While it can produce cool results, this technic is merely a collage and it feels gimmicky imho. Arcana-2022-11-13-233915-2592304768

What it should be doing is:

generate a txt2image image A (generative prompt) upscaling A image to generate B generate img2img Cn based B + (detail prompt) Blend Cn with B (options should also be available for how the blend is controlled, eg, photoshop blending mode where blend none = Cn completely override B)

https://github.com/jquesnelle/txt2imghd/blob/master/gallery/00005ud.png 00005ud

Important: Can't use the same prompt to generate C tiles as the original prompt. "Detail" prompt may be something like an art style applied to B.

Alternatives

https://github.com/jquesnelle/txt2imghd

Aditional Content

No response

Neosettler commented 1 year ago

Also, overlap 0 is not supported and exits the invoke.py script

whosawhatsis commented 1 year ago

Have you tried lowering the embiggen_strength value? Your first image looks like what you would get when that is set way too high.

Neosettler commented 1 year ago

whosawhatsis yes of course, the point I'm making here is that the Invoke way is, in this case, 4 images of the same prompt stitch together. The real deal is to have 1 unified image. There is at least 7 figures when it should have only one.

whosawhatsis commented 1 year ago

Yes, but I'm saying that if you turn that setting down, you WON'T get those extra subjects, because it will be doing less redrawing of the image, which means it doesn't create new subjects. You can always use it with larger width/height settings if you have the VRAM for it, or just use --hires_fix instead to do the process on the whole image at once, but the whole point of the feature is to process it in smaller chunks because most people CAN'T process an image that size all at once.

You can also remove parts of your prompt when using embiggen that have a big effect on composition, and limit it to a style sub-prompt, to help prevent the introduction of new subjects. On discord, we've been discussing possibilities for improving this feature by removing terms from the prompt when embiggening, and possibly even creating programmatic ways to detect areas where certain sub-prompts are relevant so that they can be programmatically added back in (using face detection and/or clip interrogation, for example).

A final tip, I've found that there's a lot of optimization to be found by arranging your tiles so that they don't split important parts of the subject (faces, in particular). For example, I've been generating tall images, then using tiles that are short and wide enough to stretch across the entire final image, so that it only tiles vertically. This helps with symmetry, by doing things like ensuring that both of the subject's eyes are in the same tile, but it also has the benefit of ensuring that there are no tiles that don't contain a recognizable piece of the image's subject, and thus make the software less prone to thinking it needs to create a new one.

Neosettler commented 1 year ago

Thank you for your feedback @whosawhatsis,

original/input image: stable-diffusion-2022-12-09-154531-2592304768

here is the command line for the image posted earlier:

--karras_max 0 --iterations 1 --sampler \"k_lms\" --height 640 --width 512 --cfg_scale 7 --steps 50 --perlin 0 --threshold 0 --log_tokenization --individual --strength 0.75 --embiggen 2 0.75 0.25

Changing to: --embiggen 2 0.1 0.25 has no visible effect!!! What am I missing?
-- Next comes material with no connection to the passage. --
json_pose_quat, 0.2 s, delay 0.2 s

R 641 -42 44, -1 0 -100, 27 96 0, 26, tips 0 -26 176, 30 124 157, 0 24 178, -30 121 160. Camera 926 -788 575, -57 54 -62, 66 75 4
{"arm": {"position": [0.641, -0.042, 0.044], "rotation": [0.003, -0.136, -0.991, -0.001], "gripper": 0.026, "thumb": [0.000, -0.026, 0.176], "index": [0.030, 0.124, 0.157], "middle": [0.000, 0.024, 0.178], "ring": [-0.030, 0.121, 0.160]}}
EDIT: Using Invoke AI 2.0

whosawhatsis commented 1 year ago

My guess is that --strength 0.75 is overriding it...

I'd be willing to do some tests, but I'd also need a prompt, and the image in your post does not appear to have its metadata intact.

Neosettler commented 1 year ago

My guess is that --strength 0.75 is overriding it...

I think you're right, It does conflict!

whosawhatsis commented 1 year ago

So does removing/changing that fix your issue, or do you still want me to test it?

Neosettler commented 1 year ago

Yes, it's a fix for embiggen_strength not having any affect, thank you!

I'll have to make more tests for the overall feature but it does yields much better result right off the bat.

stable-diffusion-2022-12-09-164840-2592304768

would you say it is the same feature as txt2imghd does? https://github.com/jquesnelle/txt2imghd

txt2imghd is a port of the GOBIG mode from progrockdiffusion applied to Stable Diffusion, with Real-ESRGAN as the upscaler. It creates detailed, higher-resolution images by first generating an image from a prompt, upscaling it, and then running img2img on smaller pieces of the upscaled image, and blending the result back into the original image.

txt2imghd with default settings has the same VRAM requirements as regular Stable Diffusion, although generation of the detailed images will take longer.

whosawhatsis commented 1 year ago

Sounds like that's doing exactly the same thing. Btw, 0.1 might be a little low. I've used strengths from 0.2-0.3 with good results.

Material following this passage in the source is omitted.